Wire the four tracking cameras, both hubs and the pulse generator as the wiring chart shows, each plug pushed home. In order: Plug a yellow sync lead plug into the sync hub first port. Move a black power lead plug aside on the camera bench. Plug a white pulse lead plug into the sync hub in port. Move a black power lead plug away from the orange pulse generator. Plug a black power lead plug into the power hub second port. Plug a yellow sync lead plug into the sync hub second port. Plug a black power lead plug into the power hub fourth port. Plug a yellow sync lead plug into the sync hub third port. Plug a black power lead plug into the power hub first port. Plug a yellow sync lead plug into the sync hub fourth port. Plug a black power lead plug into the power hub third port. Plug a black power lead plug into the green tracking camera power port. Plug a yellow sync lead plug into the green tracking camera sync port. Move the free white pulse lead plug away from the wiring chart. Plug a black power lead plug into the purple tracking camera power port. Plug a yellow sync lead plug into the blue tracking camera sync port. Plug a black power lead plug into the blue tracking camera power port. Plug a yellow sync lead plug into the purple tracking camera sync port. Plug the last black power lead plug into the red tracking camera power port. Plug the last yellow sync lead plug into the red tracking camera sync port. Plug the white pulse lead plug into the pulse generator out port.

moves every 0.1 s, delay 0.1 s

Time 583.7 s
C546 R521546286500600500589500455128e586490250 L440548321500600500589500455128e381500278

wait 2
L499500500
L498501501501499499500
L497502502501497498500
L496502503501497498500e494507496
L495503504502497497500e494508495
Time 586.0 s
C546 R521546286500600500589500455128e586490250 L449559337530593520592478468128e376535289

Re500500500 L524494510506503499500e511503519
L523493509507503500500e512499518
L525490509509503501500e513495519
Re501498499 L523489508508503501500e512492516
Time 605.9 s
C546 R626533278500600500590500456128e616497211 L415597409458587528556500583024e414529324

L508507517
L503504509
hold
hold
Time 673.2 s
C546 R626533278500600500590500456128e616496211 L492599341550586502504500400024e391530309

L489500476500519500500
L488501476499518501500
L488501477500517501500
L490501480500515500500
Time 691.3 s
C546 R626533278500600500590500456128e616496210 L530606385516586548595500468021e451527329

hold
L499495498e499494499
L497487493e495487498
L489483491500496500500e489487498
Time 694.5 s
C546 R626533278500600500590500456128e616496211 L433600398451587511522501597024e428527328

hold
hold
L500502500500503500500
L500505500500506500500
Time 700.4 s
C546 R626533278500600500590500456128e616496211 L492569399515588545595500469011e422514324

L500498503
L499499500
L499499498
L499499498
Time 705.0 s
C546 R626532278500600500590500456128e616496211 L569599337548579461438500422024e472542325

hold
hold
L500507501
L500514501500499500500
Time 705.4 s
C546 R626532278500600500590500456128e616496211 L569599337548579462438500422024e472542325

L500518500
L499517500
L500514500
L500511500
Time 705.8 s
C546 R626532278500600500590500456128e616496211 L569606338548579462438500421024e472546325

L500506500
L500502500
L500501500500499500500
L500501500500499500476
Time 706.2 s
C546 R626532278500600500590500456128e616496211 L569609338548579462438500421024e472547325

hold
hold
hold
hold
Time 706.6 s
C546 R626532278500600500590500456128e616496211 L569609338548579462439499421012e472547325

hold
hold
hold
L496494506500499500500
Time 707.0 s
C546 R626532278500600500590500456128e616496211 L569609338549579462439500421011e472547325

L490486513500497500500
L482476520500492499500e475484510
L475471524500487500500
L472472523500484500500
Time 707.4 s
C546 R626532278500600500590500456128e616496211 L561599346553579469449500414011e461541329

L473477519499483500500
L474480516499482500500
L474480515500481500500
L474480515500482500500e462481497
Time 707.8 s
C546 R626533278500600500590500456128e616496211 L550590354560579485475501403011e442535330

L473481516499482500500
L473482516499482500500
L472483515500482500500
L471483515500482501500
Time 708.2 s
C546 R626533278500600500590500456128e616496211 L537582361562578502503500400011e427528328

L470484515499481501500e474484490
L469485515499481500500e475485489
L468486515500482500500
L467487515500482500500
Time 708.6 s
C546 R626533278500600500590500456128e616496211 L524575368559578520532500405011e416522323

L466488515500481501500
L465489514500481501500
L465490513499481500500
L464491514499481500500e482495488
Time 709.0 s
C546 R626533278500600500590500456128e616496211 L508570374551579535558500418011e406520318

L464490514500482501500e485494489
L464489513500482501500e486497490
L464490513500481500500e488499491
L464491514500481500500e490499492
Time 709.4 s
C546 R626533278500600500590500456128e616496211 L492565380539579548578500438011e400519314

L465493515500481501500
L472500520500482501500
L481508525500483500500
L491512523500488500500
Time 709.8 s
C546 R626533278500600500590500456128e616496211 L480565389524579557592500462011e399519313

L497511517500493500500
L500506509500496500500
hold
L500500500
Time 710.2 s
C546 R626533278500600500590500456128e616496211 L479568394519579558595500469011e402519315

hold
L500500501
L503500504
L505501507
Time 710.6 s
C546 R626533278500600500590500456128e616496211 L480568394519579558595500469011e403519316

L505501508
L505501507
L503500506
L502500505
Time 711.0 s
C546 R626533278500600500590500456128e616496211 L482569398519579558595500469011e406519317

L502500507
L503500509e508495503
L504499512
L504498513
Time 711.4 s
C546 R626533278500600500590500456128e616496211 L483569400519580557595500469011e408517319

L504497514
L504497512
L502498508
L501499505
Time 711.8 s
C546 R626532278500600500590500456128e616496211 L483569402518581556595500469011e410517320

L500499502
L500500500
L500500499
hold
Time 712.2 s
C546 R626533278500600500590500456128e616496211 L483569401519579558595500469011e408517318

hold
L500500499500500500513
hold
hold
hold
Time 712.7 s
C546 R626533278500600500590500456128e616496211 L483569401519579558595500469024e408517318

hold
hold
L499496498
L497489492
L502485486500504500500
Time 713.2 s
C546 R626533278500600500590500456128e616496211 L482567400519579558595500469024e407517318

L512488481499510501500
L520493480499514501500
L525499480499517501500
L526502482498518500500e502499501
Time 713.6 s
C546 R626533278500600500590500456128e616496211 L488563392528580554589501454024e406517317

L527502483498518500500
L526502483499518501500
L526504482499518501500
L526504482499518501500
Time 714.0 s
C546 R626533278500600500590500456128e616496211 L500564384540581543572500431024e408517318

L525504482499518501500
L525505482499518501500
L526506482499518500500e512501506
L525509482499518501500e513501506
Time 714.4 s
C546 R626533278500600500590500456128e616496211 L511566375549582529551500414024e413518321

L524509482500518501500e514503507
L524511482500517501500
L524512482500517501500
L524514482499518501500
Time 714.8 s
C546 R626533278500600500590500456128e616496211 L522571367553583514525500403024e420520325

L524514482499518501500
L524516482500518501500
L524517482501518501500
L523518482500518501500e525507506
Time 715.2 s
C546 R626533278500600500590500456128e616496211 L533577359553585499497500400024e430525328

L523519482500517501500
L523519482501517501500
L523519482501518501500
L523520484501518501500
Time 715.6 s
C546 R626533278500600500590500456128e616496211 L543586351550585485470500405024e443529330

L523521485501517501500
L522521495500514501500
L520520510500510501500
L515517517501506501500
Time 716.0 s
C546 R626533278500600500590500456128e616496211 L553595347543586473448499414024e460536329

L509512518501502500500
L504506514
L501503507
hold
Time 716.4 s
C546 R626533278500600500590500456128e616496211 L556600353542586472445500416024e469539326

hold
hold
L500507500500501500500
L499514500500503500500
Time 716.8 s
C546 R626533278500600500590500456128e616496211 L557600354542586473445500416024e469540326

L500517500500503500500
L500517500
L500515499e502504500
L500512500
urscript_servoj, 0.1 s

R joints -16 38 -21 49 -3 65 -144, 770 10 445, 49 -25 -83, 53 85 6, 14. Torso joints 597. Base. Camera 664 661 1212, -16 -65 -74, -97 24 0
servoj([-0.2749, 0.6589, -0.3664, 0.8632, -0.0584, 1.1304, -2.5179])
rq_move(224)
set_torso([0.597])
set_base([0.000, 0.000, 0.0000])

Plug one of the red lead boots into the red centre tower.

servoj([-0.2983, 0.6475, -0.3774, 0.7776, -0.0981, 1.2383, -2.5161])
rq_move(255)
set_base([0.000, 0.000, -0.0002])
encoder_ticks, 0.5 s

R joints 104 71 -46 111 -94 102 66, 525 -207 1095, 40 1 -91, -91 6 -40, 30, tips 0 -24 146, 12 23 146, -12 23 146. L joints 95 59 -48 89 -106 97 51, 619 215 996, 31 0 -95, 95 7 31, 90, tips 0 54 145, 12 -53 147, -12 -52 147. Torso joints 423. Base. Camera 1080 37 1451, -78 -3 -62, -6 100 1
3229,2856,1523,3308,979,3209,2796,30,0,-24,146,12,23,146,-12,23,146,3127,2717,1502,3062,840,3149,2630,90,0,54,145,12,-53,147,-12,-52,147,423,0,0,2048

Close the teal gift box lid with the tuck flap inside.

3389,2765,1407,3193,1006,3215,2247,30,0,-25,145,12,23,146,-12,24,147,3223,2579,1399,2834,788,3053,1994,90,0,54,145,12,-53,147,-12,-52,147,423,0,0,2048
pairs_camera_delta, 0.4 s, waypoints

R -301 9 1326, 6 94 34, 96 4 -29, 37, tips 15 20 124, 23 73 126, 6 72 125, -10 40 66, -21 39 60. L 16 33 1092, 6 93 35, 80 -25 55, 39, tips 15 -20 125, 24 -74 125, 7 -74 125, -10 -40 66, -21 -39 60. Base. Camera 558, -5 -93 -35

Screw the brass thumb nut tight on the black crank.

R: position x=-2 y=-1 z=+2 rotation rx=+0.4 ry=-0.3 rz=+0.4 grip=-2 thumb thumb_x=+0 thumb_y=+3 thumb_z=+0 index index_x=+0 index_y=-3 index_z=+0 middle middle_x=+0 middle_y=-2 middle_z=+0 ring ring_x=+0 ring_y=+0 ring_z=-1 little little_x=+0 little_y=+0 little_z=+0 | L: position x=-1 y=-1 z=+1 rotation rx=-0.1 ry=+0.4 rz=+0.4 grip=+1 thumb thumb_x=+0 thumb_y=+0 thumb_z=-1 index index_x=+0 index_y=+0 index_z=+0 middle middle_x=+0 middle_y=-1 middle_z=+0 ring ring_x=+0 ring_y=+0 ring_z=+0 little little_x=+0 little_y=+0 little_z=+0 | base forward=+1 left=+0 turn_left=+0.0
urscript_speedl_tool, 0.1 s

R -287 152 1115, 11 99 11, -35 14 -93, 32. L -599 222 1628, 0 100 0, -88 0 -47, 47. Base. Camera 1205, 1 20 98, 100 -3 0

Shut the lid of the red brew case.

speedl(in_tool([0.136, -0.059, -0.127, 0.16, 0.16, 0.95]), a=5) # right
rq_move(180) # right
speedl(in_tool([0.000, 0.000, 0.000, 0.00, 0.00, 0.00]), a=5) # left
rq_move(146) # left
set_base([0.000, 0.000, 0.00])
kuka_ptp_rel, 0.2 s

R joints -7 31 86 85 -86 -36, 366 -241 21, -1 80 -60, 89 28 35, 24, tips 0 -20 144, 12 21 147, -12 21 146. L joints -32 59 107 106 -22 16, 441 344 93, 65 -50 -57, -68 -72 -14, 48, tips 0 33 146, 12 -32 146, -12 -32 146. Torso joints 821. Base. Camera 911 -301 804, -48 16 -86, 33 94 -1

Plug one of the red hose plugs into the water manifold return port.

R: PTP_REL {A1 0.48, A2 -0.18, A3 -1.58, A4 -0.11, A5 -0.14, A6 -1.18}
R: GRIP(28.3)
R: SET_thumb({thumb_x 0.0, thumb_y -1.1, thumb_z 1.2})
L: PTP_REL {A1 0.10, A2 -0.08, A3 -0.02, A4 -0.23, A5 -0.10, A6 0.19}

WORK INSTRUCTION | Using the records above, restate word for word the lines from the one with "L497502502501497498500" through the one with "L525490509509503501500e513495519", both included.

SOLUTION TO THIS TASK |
L497502502501497498500
L496502503501497498500e494507496
L495503504502497497500e494508495
Time 586.0 s
C546 R521546286500600500589500455128e586490250 L449559337530593520592478468128e376535289

Re500500500 L524494510506503499500e511503519
L523493509507503500500e512499518
L525490509509503501500e513495519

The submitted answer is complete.